LA NUOVA CASTA di Paolo Bagnoli

26 aprile 2018

LA NUOVA CASTA di Paolo Bagnoli

Chissà se quei cittadini, sempre citati dai vincitori delle recenti elezioni politiche quali destinatari di profetici cambiamenti, si sono resi conto di quanto sta avvenendo; vale a dire, dell´arrivo al potere di una vera e propria casta; ossia, di una classe politica tanto più inesperta e arruffona quanto più ama presentarsi alla stregua di un ceto sacerdotale di un cambiamento che, si ripete fino alla noia, il Paese aspetta da trent´anni. Il fenomeno è il prodotto del vuoto politico nel quale siamo immersi dall´inizio degli anni Novanta; esso morde fortemente le istituzioni e, nella tragica contesa tra populisti e demagoghi, grazie a una legge elettorale malpensata, non emerge una classe politica degna di questo nome. Emergono solo dei vincitori guidati da capi politici che si atteggiano, e si muovono, come i nuovi arroganti padroni della Repubblica.
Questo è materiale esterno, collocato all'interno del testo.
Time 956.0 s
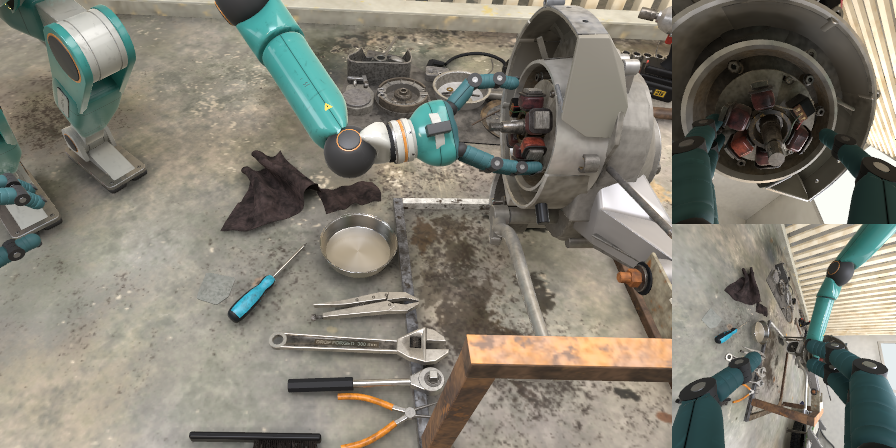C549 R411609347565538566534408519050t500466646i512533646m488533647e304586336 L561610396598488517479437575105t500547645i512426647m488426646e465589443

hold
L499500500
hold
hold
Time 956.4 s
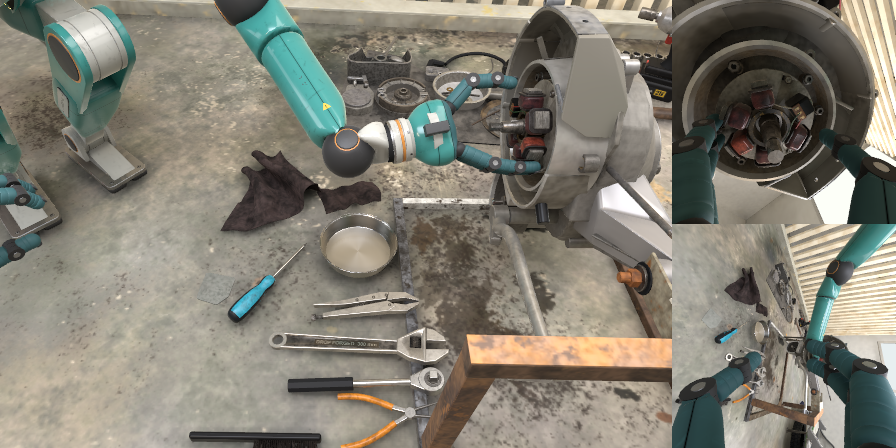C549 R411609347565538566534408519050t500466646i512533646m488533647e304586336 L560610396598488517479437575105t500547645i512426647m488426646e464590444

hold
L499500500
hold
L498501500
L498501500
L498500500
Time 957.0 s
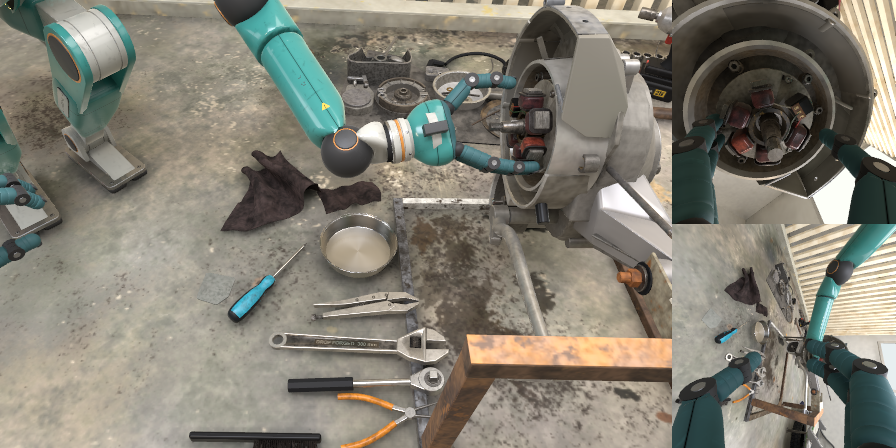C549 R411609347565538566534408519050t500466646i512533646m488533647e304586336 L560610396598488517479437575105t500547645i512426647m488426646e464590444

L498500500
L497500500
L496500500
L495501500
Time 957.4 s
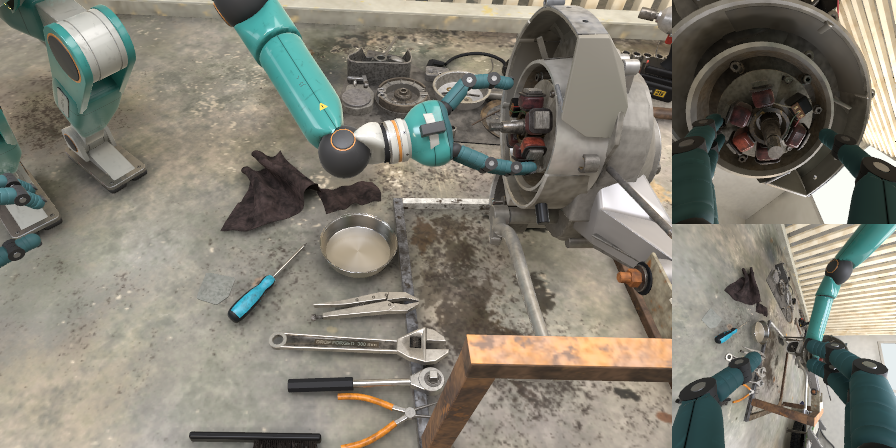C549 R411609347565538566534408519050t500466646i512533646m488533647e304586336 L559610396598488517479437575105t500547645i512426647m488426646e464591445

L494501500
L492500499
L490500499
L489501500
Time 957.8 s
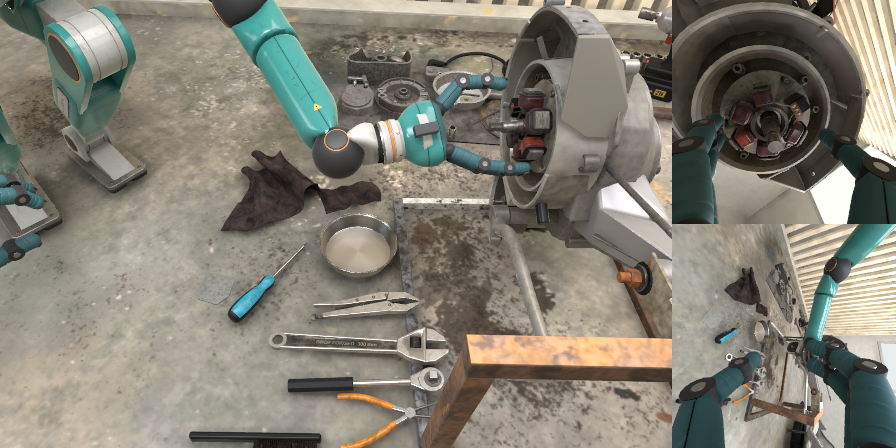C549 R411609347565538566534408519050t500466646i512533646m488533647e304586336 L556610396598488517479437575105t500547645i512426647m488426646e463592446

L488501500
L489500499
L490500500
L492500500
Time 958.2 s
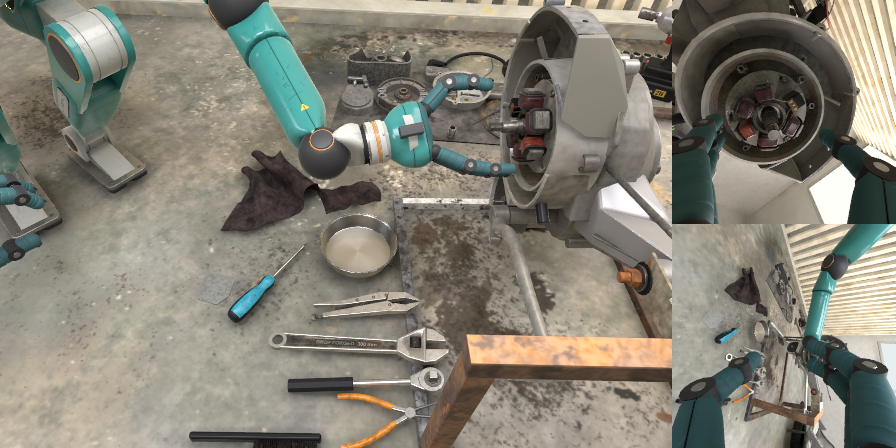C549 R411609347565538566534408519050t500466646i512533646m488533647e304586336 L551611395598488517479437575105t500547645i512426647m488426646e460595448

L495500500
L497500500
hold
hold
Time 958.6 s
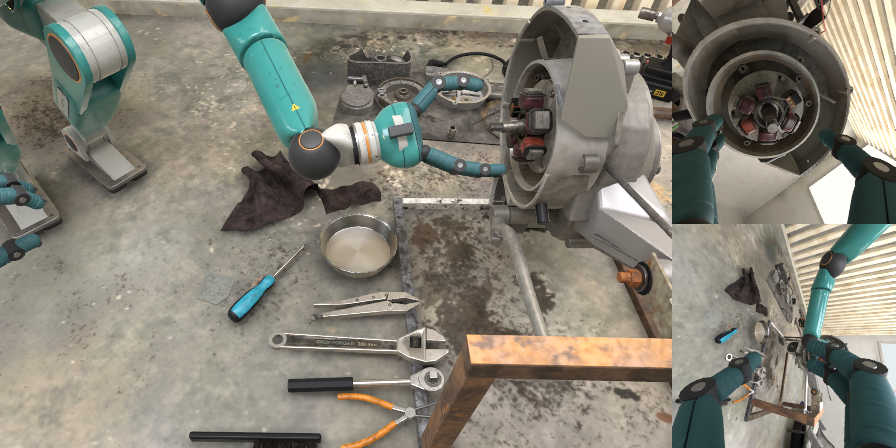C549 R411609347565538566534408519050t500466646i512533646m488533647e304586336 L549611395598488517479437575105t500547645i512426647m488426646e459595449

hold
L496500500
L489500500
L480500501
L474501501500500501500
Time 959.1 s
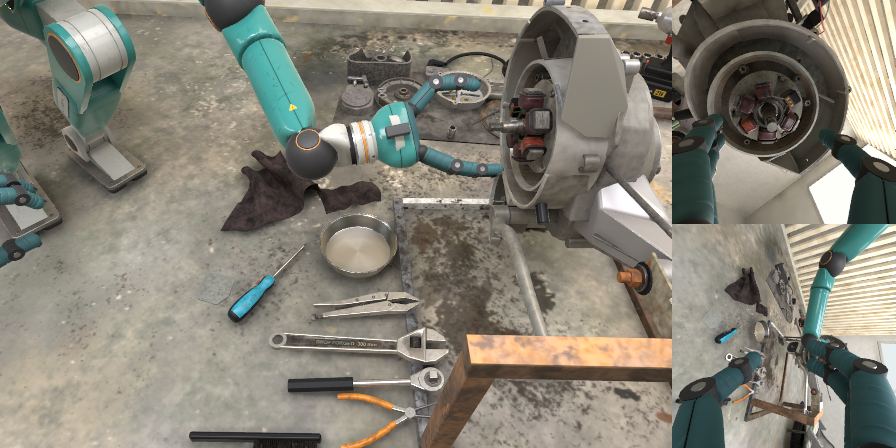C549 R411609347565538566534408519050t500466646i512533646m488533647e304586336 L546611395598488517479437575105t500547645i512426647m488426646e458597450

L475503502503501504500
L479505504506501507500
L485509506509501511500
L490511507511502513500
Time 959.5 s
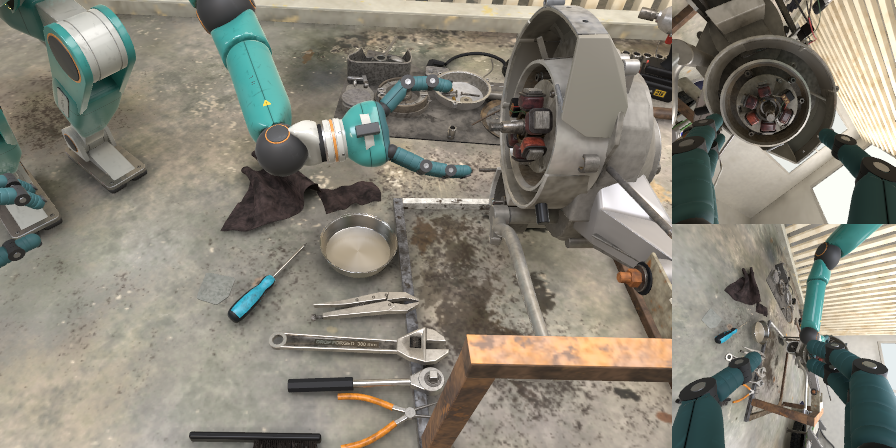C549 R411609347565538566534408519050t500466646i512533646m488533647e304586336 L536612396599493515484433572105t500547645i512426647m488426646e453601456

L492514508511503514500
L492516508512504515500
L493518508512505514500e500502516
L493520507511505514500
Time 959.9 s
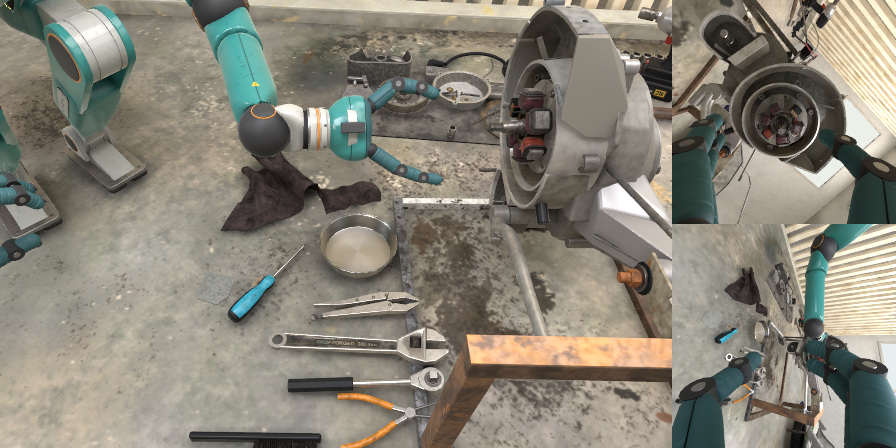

Lo Stato è il campo proprio della politica. La democrazia è il sistema che, avendo a fondamento la sovranità popolare, mette a confronto i progetti di governo inerenti tutto quanto riguarda lo Stato: sia come ordinamento che insieme sociale. La lotta politica si alimenta nel confronto di idee, ideali e proposte concrete, ma esso, presuppone, un´idea del Paese: storica, culturale, civile, economica e sociale. Di tutto ciò non abbiamo nemmeno l´ombra. Un dibattito vero latita, lo spasmo governista prevale su ogni altra cosa; il senso del padronato della cosa pubblica prevale e, impunentemente, si può sostenere tutto e il contrario di tutto al fine di arrivare, pur nella divaricazione dei programmi, a una maggioranza di governo quale prova provata che i "nuovi" sono arrivati; una volta insediati, ai cittadini non rimane altro che sperare. Ma se la speranza del nuovo - grande illusione introdotta per primo da Matteo Renzi - si basa sulla cancellazione di una classe politica e pure di un metodo e di uno stile istituzionale - questioni non secondarie relativamente all´etica repubblicana - non ci vuol molto a capire che essa è stata vana e pure truffata da una prepotenza pericolosa; infatti, su una falsa morale, manichea e autoreferenziale, viene strumentalizzato il malessere esistente al fine esclusivo di ottenere un profitto privatistico. La conclamata nuova politica - "il governo del cambiamento" come lo si vuol chiamare senza fantasia rubando l´espressione a Pier Luigi Bersani che l´aveva adottata quando ebbe l´incarico - legittima, in tal modo, un nuovo ceto che ha nella propria autoaffermazione la ragione della propria esistenza al di fuori di ogni dimensione realmente morale e progettuale. Il confronto ,ma la cosa va avanti da tempo, è sostituito dai caroselli dei vari leader tra fette di popolo cui è chiesto solo di stare passivamente a guardare poiché, fatta eccezione per l´atto del voto, il loro dovere è esclusivamente quello di affidarsi o a un capo oppure addirittura a un computer. In tal modo il distacco tra i cittadini e lo Stato, che si dice di voler recuperare, è destinato ad aumentare. Così andando le cose, il binomio populismo-demagogia condurrà inevitabilmente a una "democrazia affidataria"; un qualcosa di simile a quella "non liberale "teorizzata in Ungheria.

L´Italia è di fronte a un passaggio stretto e delicato. In gioco vi è la concezione stessa dello Stato di diritto e dei diritti; pensare che esistano soluzioni salvifiche è ingenuo in quanto ciò conduce sempre a una necessità messianica che contrasta con la concezione della democrazia, dei suoi valori e della sua capacità di coniugare quanto è "civile" con quanto è "sociale". La democrazia, cioè, non necessita di casta alcuna, ma di un ritorno deciso ed eticamente motivato alla politica se vogliamo che lo Stato democratico rimanga tale e si rafforzi ulteriormente.